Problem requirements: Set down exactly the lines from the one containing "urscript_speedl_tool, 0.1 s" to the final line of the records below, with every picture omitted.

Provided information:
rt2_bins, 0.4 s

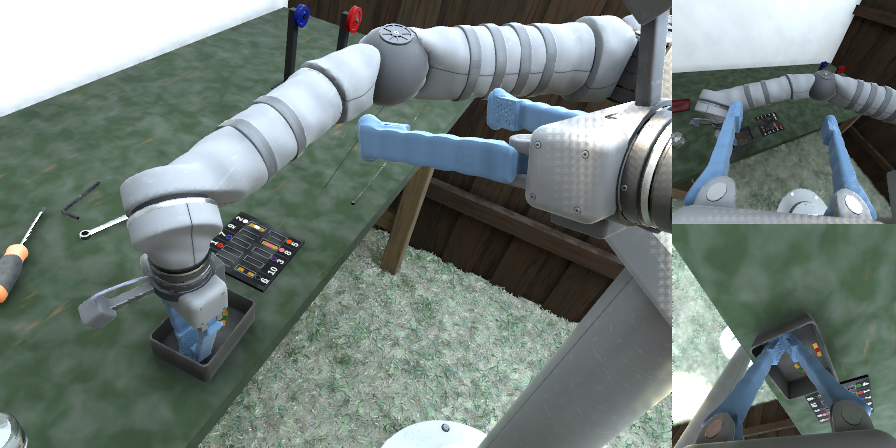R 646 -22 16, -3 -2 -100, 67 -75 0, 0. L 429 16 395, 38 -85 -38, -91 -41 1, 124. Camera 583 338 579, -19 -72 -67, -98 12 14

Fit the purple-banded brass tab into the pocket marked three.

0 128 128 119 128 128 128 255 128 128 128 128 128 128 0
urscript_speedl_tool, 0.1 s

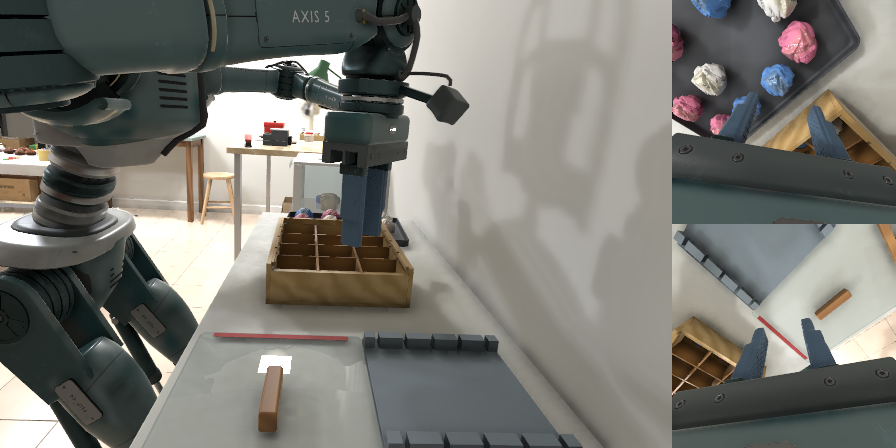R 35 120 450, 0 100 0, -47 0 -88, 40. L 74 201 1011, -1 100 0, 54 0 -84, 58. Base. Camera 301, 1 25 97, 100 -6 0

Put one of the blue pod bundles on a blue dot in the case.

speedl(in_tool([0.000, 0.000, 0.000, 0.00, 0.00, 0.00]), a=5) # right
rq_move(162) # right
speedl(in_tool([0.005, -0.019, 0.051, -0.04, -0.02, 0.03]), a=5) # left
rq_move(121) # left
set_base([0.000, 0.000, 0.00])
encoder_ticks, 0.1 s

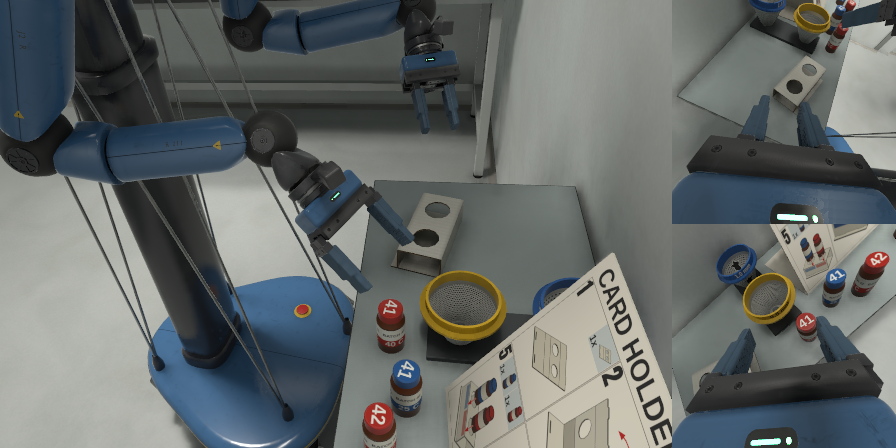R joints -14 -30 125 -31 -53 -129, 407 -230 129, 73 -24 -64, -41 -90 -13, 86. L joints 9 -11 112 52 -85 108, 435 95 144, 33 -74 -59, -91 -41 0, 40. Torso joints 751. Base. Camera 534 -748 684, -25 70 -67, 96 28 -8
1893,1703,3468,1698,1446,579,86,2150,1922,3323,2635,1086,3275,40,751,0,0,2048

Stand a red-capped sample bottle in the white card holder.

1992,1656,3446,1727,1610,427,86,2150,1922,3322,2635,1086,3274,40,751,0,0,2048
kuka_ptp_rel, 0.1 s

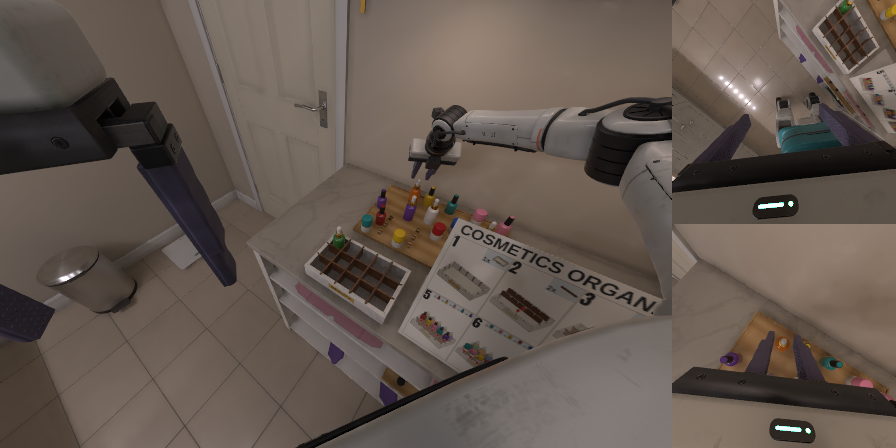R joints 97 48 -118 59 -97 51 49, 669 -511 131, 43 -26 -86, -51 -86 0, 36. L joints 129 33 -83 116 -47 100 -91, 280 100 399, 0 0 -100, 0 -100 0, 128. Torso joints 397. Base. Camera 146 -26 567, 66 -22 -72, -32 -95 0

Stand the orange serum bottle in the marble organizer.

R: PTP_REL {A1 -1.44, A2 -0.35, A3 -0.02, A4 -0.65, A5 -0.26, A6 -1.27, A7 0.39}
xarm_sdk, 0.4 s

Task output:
urscript_speedl_tool, 0.1 s

R 35 120 450, 0 100 0, -47 0 -88, 40. L 74 201 1011, -1 100 0, 54 0 -84, 58. Base. Camera 301, 1 25 97, 100 -6 0

Put one of the blue pod bundles on a blue dot in the case.

speedl(in_tool([0.000, 0.000, 0.000, 0.00, 0.00, 0.00]), a=5) # right
rq_move(162) # right
speedl(in_tool([0.005, -0.019, 0.051, -0.04, -0.02, 0.03]), a=5) # left
rq_move(121) # left
set_base([0.000, 0.000, 0.00])
encoder_ticks, 0.1 s

R joints -14 -30 125 -31 -53 -129, 407 -230 129, 73 -24 -64, -41 -90 -13, 86. L joints 9 -11 112 52 -85 108, 435 95 144, 33 -74 -59, -91 -41 0, 40. Torso joints 751. Base. Camera 534 -748 684, -25 70 -67, 96 28 -8
1893,1703,3468,1698,1446,579,86,2150,1922,3323,2635,1086,3275,40,751,0,0,2048

Stand a red-capped sample bottle in the white card holder.

1992,1656,3446,1727,1610,427,86,2150,1922,3322,2635,1086,3274,40,751,0,0,2048
kuka_ptp_rel, 0.1 s

R joints 97 48 -118 59 -97 51 49, 669 -511 131, 43 -26 -86, -51 -86 0, 36. L joints 129 33 -83 116 -47 100 -91, 280 100 399, 0 0 -100, 0 -100 0, 128. Torso joints 397. Base. Camera 146 -26 567, 66 -22 -72, -32 -95 0

Stand the orange serum bottle in the marble organizer.

R: PTP_REL {A1 -1.44, A2 -0.35, A3 -0.02, A4 -0.65, A5 -0.26, A6 -1.27, A7 0.39}
xarm_sdk, 0.4 s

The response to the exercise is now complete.